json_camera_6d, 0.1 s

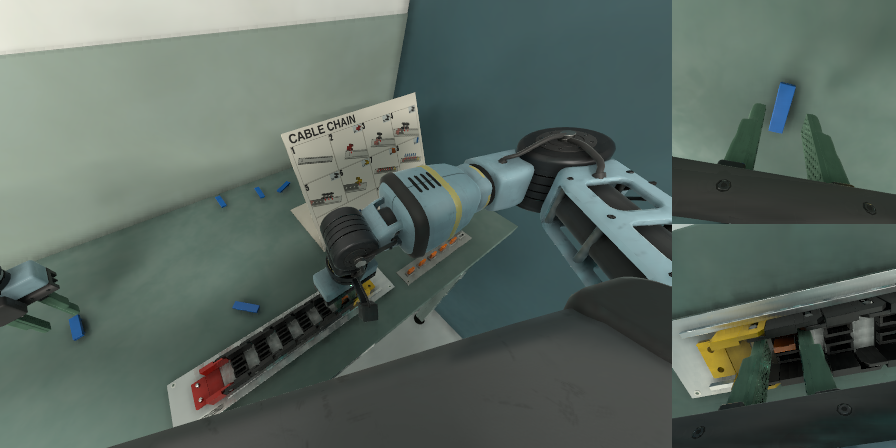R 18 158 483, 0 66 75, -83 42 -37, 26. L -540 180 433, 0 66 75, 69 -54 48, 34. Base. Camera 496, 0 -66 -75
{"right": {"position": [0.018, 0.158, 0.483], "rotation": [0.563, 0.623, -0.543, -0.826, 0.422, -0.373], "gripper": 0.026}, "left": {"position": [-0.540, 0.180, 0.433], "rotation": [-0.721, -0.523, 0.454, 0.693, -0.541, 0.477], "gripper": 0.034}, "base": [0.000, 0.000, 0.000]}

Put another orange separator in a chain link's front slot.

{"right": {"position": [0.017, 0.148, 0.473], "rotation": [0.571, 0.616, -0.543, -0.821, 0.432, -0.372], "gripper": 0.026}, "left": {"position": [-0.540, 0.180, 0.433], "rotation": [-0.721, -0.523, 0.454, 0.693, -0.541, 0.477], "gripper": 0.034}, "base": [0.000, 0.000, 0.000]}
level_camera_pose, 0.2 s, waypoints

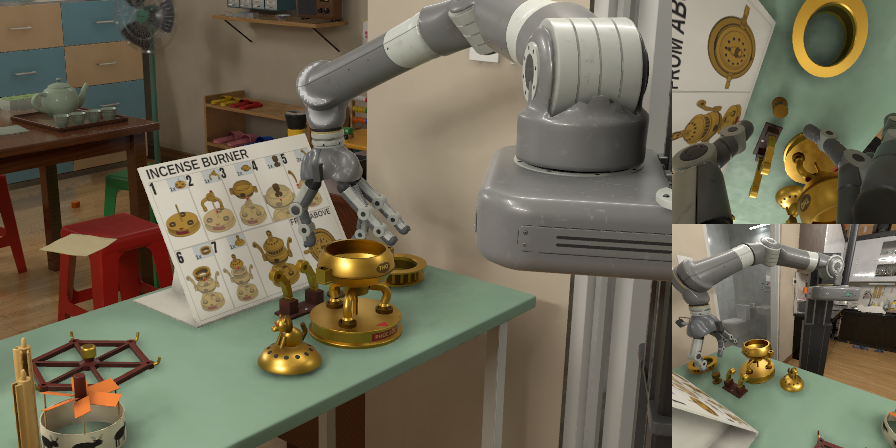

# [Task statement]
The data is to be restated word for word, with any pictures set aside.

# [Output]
json_camera_6d, 0.1 s

R 18 158 483, 0 66 75, -83 42 -37, 26. L -540 180 433, 0 66 75, 69 -54 48, 34. Base. Camera 496, 0 -66 -75
{"right": {"position": [0.018, 0.158, 0.483], "rotation": [0.563, 0.623, -0.543, -0.826, 0.422, -0.373], "gripper": 0.026}, "left": {"position": [-0.540, 0.180, 0.433], "rotation": [-0.721, -0.523, 0.454, 0.693, -0.541, 0.477], "gripper": 0.034}, "base": [0.000, 0.000, 0.000]}

Put another orange separator in a chain link's front slot.

{"right": {"position": [0.017, 0.148, 0.473], "rotation": [0.571, 0.616, -0.543, -0.821, 0.432, -0.372], "gripper": 0.026}, "left": {"position": [-0.540, 0.180, 0.433], "rotation": [-0.721, -0.523, 0.454, 0.693, -0.541, 0.477], "gripper": 0.034}, "base": [0.000, 0.000, 0.000]}
level_camera_pose, 0.2 s, waypoints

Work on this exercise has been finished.